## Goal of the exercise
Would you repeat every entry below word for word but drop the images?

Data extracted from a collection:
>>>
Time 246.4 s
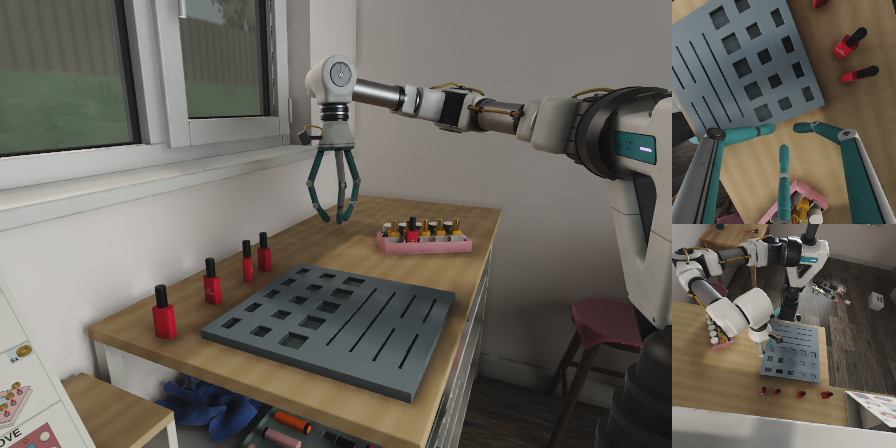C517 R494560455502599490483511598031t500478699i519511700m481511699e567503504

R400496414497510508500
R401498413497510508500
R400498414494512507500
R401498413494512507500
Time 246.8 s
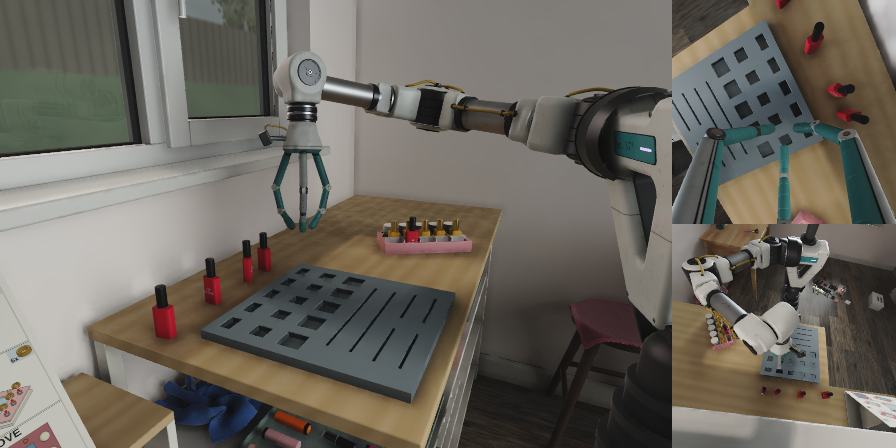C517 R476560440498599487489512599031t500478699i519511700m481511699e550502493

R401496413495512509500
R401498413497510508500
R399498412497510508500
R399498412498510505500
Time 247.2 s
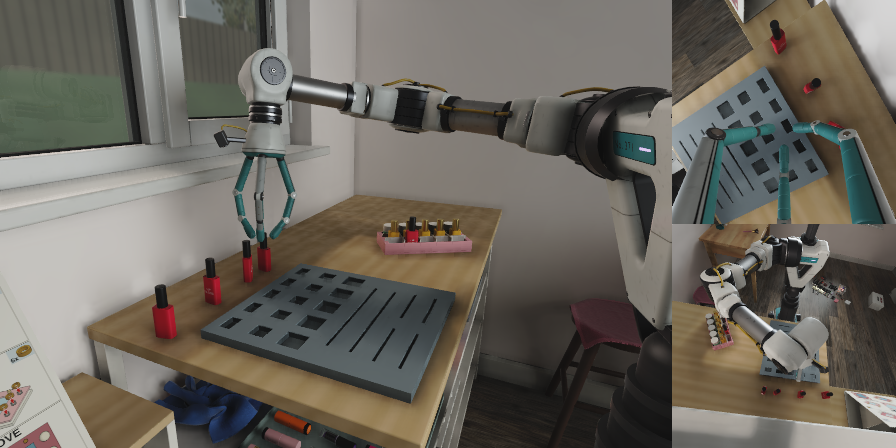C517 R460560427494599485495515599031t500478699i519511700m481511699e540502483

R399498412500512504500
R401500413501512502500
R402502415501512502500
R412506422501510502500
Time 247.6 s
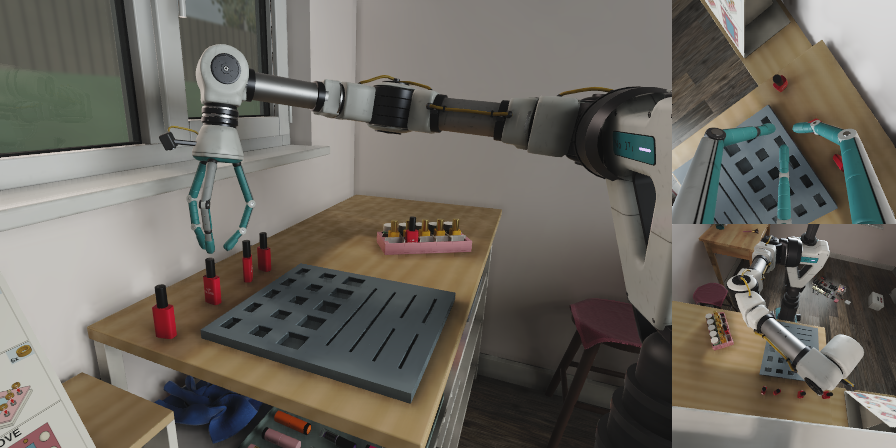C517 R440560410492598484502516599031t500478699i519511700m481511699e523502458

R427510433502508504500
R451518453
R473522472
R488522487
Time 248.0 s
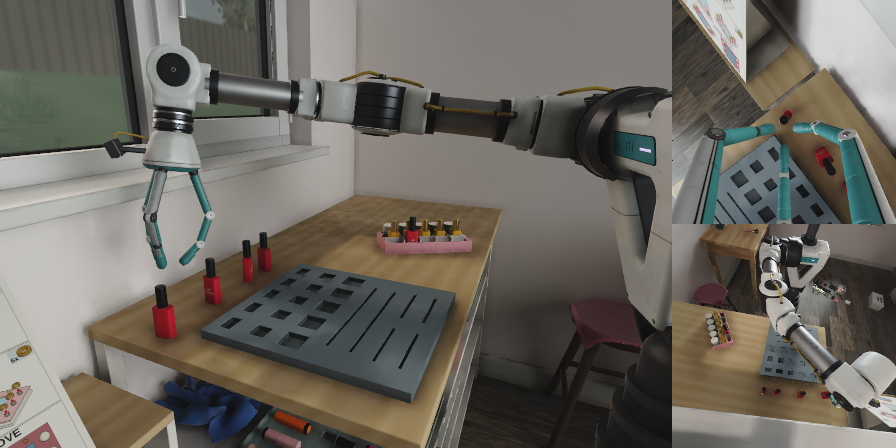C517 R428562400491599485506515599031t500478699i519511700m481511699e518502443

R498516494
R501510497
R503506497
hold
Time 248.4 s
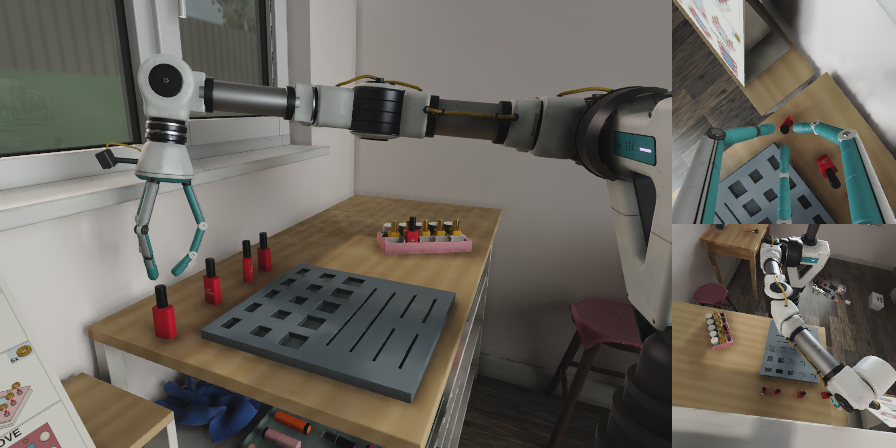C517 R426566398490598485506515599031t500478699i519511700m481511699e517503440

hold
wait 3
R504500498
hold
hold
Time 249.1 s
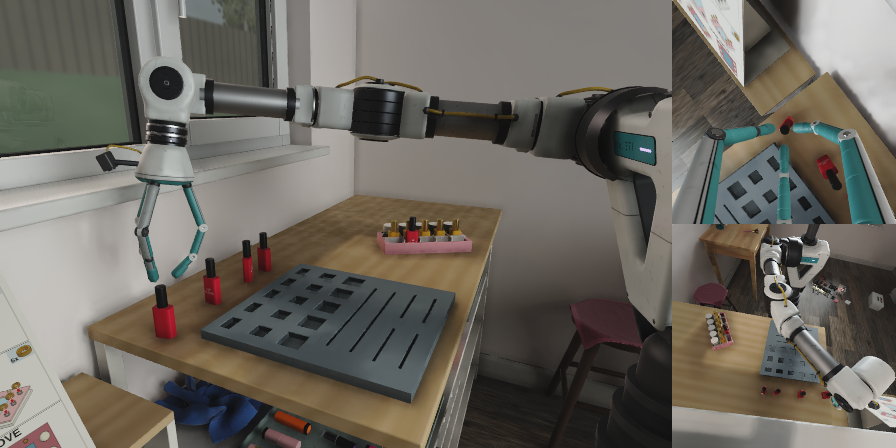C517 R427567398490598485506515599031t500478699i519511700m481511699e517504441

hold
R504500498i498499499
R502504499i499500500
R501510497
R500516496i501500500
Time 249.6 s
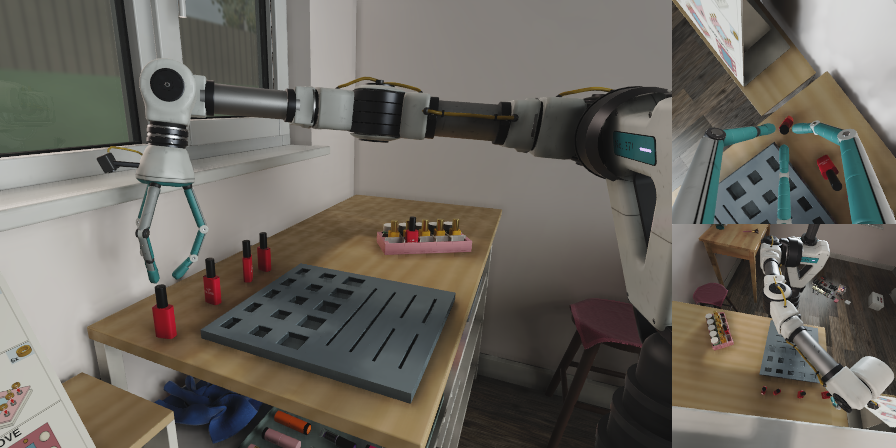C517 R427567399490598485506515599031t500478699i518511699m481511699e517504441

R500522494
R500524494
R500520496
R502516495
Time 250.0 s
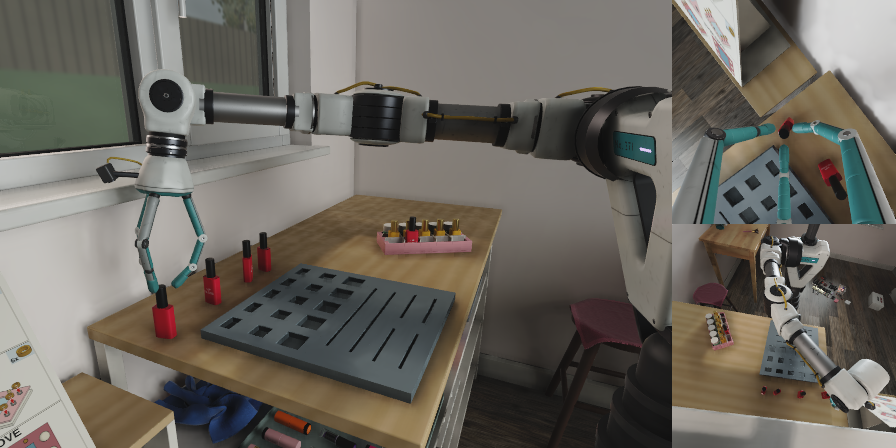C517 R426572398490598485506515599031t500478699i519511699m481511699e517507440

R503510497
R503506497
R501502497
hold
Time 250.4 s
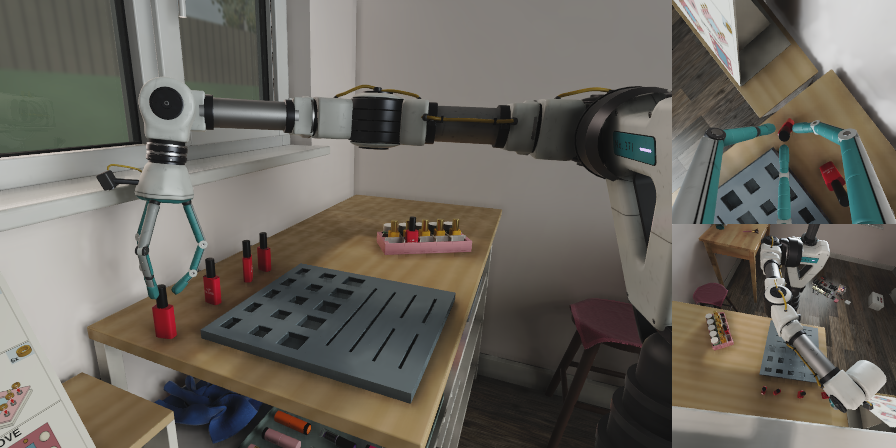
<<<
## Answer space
Time 246.4 s
C517 R494560455502599490483511598031t500478699i519511700m481511699e567503504

R400496414497510508500
R401498413497510508500
R400498414494512507500
R401498413494512507500
Time 246.8 s
C517 R476560440498599487489512599031t500478699i519511700m481511699e550502493

R401496413495512509500
R401498413497510508500
R399498412497510508500
R399498412498510505500
Time 247.2 s
C517 R460560427494599485495515599031t500478699i519511700m481511699e540502483

R399498412500512504500
R401500413501512502500
R402502415501512502500
R412506422501510502500
Time 247.6 s
C517 R440560410492598484502516599031t500478699i519511700m481511699e523502458

R427510433502508504500
R451518453
R473522472
R488522487
Time 248.0 s
C517 R428562400491599485506515599031t500478699i519511700m481511699e518502443

R498516494
R501510497
R503506497
hold
Time 248.4 s
C517 R426566398490598485506515599031t500478699i519511700m481511699e517503440

hold
wait 3
R504500498
hold
hold
Time 249.1 s
C517 R427567398490598485506515599031t500478699i519511700m481511699e517504441

hold
R504500498i498499499
R502504499i499500500
R501510497
R500516496i501500500
Time 249.6 s
C517 R427567399490598485506515599031t500478699i518511699m481511699e517504441

R500522494
R500524494
R500520496
R502516495
Time 250.0 s
C517 R426572398490598485506515599031t500478699i519511699m481511699e517507440

R503510497
R503506497
R501502497
hold
Time 250.4 s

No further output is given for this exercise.